Było zwsze nieprzyjemnie?

Może być znacznie lepiej, byleś znowu nie wyobrażała sobie bógwico o Twoim chłopie. Lepiej daj mu trochę "do wiwatu" - niech się o Ciebie postara, niech ma trochę mniej pewności, że już jesteś jego połówką i wolno mu wszystko i jeszcze więcej.
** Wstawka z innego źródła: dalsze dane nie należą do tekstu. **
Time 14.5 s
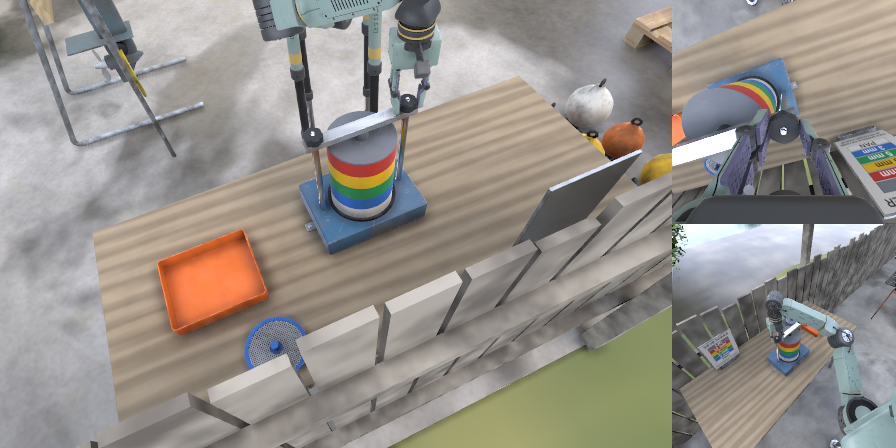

No! Postrzelaj oczkami w tego, co wydaje się akurat dla Ciebie, powachluj mu przed nosem rzęsami, pokaż mu atrakcyjny profil albo en face. Pamiętaj, że mężczyzn jest prawie tyle samo, co kobiet i masz dużą szansę znaleźć tego odpowiedniego dla Ciebie.
Tylko musisz stać się aktywniejsza wobec kandydatów jeszcze nieznanych, ale kto wie ...
Miłość ma swoje preludium - to GOTOWOŚĆ do zakochania się.